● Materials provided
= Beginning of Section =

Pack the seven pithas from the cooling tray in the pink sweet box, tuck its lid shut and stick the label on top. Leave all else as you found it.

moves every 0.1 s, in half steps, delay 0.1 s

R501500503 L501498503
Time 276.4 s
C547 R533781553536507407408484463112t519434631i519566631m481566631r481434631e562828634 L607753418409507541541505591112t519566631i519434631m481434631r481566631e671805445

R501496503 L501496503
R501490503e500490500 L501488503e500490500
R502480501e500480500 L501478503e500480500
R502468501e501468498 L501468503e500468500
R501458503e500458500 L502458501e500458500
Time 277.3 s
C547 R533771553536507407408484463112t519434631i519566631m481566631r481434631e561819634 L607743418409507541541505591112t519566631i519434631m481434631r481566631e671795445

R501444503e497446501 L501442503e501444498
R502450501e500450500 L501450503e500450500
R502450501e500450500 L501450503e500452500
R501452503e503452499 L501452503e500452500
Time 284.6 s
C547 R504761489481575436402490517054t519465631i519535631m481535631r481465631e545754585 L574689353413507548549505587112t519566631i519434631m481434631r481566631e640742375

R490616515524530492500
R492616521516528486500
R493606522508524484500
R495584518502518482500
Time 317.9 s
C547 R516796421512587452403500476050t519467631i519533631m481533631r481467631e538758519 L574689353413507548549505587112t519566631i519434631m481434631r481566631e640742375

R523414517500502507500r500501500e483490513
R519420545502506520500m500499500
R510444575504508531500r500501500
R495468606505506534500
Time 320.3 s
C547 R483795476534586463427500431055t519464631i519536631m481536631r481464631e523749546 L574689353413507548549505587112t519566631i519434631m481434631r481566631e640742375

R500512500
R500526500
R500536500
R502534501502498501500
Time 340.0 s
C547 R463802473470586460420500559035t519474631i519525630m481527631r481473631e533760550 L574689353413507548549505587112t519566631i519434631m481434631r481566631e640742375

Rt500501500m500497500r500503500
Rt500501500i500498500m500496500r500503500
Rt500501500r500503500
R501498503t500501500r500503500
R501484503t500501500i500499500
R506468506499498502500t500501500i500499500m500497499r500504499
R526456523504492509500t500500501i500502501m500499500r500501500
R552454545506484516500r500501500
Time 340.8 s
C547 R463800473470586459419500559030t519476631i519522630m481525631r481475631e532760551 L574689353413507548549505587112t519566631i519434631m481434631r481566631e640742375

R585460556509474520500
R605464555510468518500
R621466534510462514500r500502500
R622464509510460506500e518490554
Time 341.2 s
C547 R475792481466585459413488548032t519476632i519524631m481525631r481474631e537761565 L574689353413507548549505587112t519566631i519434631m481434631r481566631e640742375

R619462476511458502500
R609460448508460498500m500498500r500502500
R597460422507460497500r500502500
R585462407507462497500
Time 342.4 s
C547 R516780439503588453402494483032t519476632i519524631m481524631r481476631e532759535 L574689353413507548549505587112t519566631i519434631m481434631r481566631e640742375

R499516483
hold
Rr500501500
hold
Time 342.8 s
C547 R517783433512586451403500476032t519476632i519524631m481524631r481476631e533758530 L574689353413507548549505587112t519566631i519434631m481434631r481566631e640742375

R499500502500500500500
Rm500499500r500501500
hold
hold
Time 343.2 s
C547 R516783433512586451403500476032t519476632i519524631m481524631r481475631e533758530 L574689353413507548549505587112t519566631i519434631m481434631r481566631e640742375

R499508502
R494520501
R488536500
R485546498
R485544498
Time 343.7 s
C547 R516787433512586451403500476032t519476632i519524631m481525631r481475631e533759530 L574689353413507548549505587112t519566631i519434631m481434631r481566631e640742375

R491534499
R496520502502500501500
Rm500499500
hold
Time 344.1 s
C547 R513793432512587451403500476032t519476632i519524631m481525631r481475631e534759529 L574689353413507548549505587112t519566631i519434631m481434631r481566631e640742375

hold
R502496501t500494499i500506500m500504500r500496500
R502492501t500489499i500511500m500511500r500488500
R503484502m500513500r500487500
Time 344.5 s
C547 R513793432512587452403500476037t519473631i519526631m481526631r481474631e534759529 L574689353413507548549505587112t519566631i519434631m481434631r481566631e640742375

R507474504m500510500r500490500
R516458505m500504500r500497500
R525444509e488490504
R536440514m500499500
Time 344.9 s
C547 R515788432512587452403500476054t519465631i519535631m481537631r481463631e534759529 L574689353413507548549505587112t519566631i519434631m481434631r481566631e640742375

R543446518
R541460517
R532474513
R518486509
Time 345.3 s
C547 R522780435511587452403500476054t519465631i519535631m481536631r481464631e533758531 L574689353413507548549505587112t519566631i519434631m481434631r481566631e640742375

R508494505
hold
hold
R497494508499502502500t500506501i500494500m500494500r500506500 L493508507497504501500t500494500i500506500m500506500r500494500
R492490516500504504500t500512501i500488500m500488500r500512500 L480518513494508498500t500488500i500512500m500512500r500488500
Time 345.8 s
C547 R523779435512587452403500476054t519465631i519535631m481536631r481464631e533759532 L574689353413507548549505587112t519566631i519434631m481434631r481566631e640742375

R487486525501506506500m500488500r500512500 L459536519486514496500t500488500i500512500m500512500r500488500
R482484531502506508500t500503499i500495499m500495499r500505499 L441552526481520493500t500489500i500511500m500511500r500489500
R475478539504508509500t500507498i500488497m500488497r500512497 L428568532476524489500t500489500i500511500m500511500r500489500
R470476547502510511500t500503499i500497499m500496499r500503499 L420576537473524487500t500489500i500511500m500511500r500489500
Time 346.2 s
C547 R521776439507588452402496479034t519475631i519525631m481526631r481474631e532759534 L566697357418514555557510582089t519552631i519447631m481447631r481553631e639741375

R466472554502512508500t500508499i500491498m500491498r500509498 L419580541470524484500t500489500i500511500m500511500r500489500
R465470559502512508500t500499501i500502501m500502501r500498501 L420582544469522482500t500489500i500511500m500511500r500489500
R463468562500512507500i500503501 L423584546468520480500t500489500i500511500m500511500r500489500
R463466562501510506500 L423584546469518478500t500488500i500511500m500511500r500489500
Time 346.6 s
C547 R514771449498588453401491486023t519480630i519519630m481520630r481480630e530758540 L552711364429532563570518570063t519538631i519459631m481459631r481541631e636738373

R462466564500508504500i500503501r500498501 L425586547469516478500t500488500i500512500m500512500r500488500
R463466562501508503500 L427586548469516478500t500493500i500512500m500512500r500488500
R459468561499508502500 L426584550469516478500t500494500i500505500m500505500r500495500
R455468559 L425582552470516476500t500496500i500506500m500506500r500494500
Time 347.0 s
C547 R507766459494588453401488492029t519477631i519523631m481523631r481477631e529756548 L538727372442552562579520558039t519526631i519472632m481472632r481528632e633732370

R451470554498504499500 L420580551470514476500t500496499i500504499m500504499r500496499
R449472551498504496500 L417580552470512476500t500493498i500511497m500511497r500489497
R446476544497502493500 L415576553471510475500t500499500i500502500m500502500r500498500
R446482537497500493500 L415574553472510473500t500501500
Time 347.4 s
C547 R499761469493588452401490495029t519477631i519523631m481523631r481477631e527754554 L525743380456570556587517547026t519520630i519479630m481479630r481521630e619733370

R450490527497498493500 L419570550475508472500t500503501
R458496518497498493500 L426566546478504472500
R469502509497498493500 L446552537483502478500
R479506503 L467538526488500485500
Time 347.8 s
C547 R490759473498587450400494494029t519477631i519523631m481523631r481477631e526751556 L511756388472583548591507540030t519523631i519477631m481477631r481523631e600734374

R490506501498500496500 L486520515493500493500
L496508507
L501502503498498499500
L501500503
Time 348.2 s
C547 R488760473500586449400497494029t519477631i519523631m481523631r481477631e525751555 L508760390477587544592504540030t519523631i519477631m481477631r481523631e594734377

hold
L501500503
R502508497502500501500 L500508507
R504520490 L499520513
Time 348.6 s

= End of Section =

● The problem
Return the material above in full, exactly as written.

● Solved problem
Pack the seven pithas from the cooling tray in the pink sweet box, tuck its lid shut and stick the label on top. Leave all else as you found it.

moves every 0.1 s, in half steps, delay 0.1 s

R501500503 L501498503
Time 276.4 s
C547 R533781553536507407408484463112t519434631i519566631m481566631r481434631e562828634 L607753418409507541541505591112t519566631i519434631m481434631r481566631e671805445

R501496503 L501496503
R501490503e500490500 L501488503e500490500
R502480501e500480500 L501478503e500480500
R502468501e501468498 L501468503e500468500
R501458503e500458500 L502458501e500458500
Time 277.3 s
C547 R533771553536507407408484463112t519434631i519566631m481566631r481434631e561819634 L607743418409507541541505591112t519566631i519434631m481434631r481566631e671795445

R501444503e497446501 L501442503e501444498
R502450501e500450500 L501450503e500450500
R502450501e500450500 L501450503e500452500
R501452503e503452499 L501452503e500452500
Time 284.6 s
C547 R504761489481575436402490517054t519465631i519535631m481535631r481465631e545754585 L574689353413507548549505587112t519566631i519434631m481434631r481566631e640742375

R490616515524530492500
R492616521516528486500
R493606522508524484500
R495584518502518482500
Time 317.9 s
C547 R516796421512587452403500476050t519467631i519533631m481533631r481467631e538758519 L574689353413507548549505587112t519566631i519434631m481434631r481566631e640742375

R523414517500502507500r500501500e483490513
R519420545502506520500m500499500
R510444575504508531500r500501500
R495468606505506534500
Time 320.3 s
C547 R483795476534586463427500431055t519464631i519536631m481536631r481464631e523749546 L574689353413507548549505587112t519566631i519434631m481434631r481566631e640742375

R500512500
R500526500
R500536500
R502534501502498501500
Time 340.0 s
C547 R463802473470586460420500559035t519474631i519525630m481527631r481473631e533760550 L574689353413507548549505587112t519566631i519434631m481434631r481566631e640742375

Rt500501500m500497500r500503500
Rt500501500i500498500m500496500r500503500
Rt500501500r500503500
R501498503t500501500r500503500
R501484503t500501500i500499500
R506468506499498502500t500501500i500499500m500497499r500504499
R526456523504492509500t500500501i500502501m500499500r500501500
R552454545506484516500r500501500
Time 340.8 s
C547 R463800473470586459419500559030t519476631i519522630m481525631r481475631e532760551 L574689353413507548549505587112t519566631i519434631m481434631r481566631e640742375

R585460556509474520500
R605464555510468518500
R621466534510462514500r500502500
R622464509510460506500e518490554
Time 341.2 s
C547 R475792481466585459413488548032t519476632i519524631m481525631r481474631e537761565 L574689353413507548549505587112t519566631i519434631m481434631r481566631e640742375

R619462476511458502500
R609460448508460498500m500498500r500502500
R597460422507460497500r500502500
R585462407507462497500
Time 342.4 s
C547 R516780439503588453402494483032t519476632i519524631m481524631r481476631e532759535 L574689353413507548549505587112t519566631i519434631m481434631r481566631e640742375

R499516483
hold
Rr500501500
hold
Time 342.8 s
C547 R517783433512586451403500476032t519476632i519524631m481524631r481476631e533758530 L574689353413507548549505587112t519566631i519434631m481434631r481566631e640742375

R499500502500500500500
Rm500499500r500501500
hold
hold
Time 343.2 s
C547 R516783433512586451403500476032t519476632i519524631m481524631r481475631e533758530 L574689353413507548549505587112t519566631i519434631m481434631r481566631e640742375

R499508502
R494520501
R488536500
R485546498
R485544498
Time 343.7 s
C547 R516787433512586451403500476032t519476632i519524631m481525631r481475631e533759530 L574689353413507548549505587112t519566631i519434631m481434631r481566631e640742375

R491534499
R496520502502500501500
Rm500499500
hold
Time 344.1 s
C547 R513793432512587451403500476032t519476632i519524631m481525631r481475631e534759529 L574689353413507548549505587112t519566631i519434631m481434631r481566631e640742375

hold
R502496501t500494499i500506500m500504500r500496500
R502492501t500489499i500511500m500511500r500488500
R503484502m500513500r500487500
Time 344.5 s
C547 R513793432512587452403500476037t519473631i519526631m481526631r481474631e534759529 L574689353413507548549505587112t519566631i519434631m481434631r481566631e640742375

R507474504m500510500r500490500
R516458505m500504500r500497500
R525444509e488490504
R536440514m500499500
Time 344.9 s
C547 R515788432512587452403500476054t519465631i519535631m481537631r481463631e534759529 L574689353413507548549505587112t519566631i519434631m481434631r481566631e640742375

R543446518
R541460517
R532474513
R518486509
Time 345.3 s
C547 R522780435511587452403500476054t519465631i519535631m481536631r481464631e533758531 L574689353413507548549505587112t519566631i519434631m481434631r481566631e640742375

R508494505
hold
hold
R497494508499502502500t500506501i500494500m500494500r500506500 L493508507497504501500t500494500i500506500m500506500r500494500
R492490516500504504500t500512501i500488500m500488500r500512500 L480518513494508498500t500488500i500512500m500512500r500488500
Time 345.8 s
C547 R523779435512587452403500476054t519465631i519535631m481536631r481464631e533759532 L574689353413507548549505587112t519566631i519434631m481434631r481566631e640742375

R487486525501506506500m500488500r500512500 L459536519486514496500t500488500i500512500m500512500r500488500
R482484531502506508500t500503499i500495499m500495499r500505499 L441552526481520493500t500489500i500511500m500511500r500489500
R475478539504508509500t500507498i500488497m500488497r500512497 L428568532476524489500t500489500i500511500m500511500r500489500
R470476547502510511500t500503499i500497499m500496499r500503499 L420576537473524487500t500489500i500511500m500511500r500489500
Time 346.2 s
C547 R521776439507588452402496479034t519475631i519525631m481526631r481474631e532759534 L566697357418514555557510582089t519552631i519447631m481447631r481553631e639741375

R466472554502512508500t500508499i500491498m500491498r500509498 L419580541470524484500t500489500i500511500m500511500r500489500
R465470559502512508500t500499501i500502501m500502501r500498501 L420582544469522482500t500489500i500511500m500511500r500489500
R463468562500512507500i500503501 L423584546468520480500t500489500i500511500m500511500r500489500
R463466562501510506500 L423584546469518478500t500488500i500511500m500511500r500489500
Time 346.6 s
C547 R514771449498588453401491486023t519480630i519519630m481520630r481480630e530758540 L552711364429532563570518570063t519538631i519459631m481459631r481541631e636738373

R462466564500508504500i500503501r500498501 L425586547469516478500t500488500i500512500m500512500r500488500
R463466562501508503500 L427586548469516478500t500493500i500512500m500512500r500488500
R459468561499508502500 L426584550469516478500t500494500i500505500m500505500r500495500
R455468559 L425582552470516476500t500496500i500506500m500506500r500494500
Time 347.0 s
C547 R507766459494588453401488492029t519477631i519523631m481523631r481477631e529756548 L538727372442552562579520558039t519526631i519472632m481472632r481528632e633732370

R451470554498504499500 L420580551470514476500t500496499i500504499m500504499r500496499
R449472551498504496500 L417580552470512476500t500493498i500511497m500511497r500489497
R446476544497502493500 L415576553471510475500t500499500i500502500m500502500r500498500
R446482537497500493500 L415574553472510473500t500501500
Time 347.4 s
C547 R499761469493588452401490495029t519477631i519523631m481523631r481477631e527754554 L525743380456570556587517547026t519520630i519479630m481479630r481521630e619733370

R450490527497498493500 L419570550475508472500t500503501
R458496518497498493500 L426566546478504472500
R469502509497498493500 L446552537483502478500
R479506503 L467538526488500485500
Time 347.8 s
C547 R490759473498587450400494494029t519477631i519523631m481523631r481477631e526751556 L511756388472583548591507540030t519523631i519477631m481477631r481523631e600734374

R490506501498500496500 L486520515493500493500
L496508507
L501502503498498499500
L501500503
Time 348.2 s
C547 R488760473500586449400497494029t519477631i519523631m481523631r481477631e525751555 L508760390477587544592504540030t519523631i519477631m481477631r481523631e594734377

hold
L501500503
R502508497502500501500 L500508507
R504520490 L499520513
Time 348.6 s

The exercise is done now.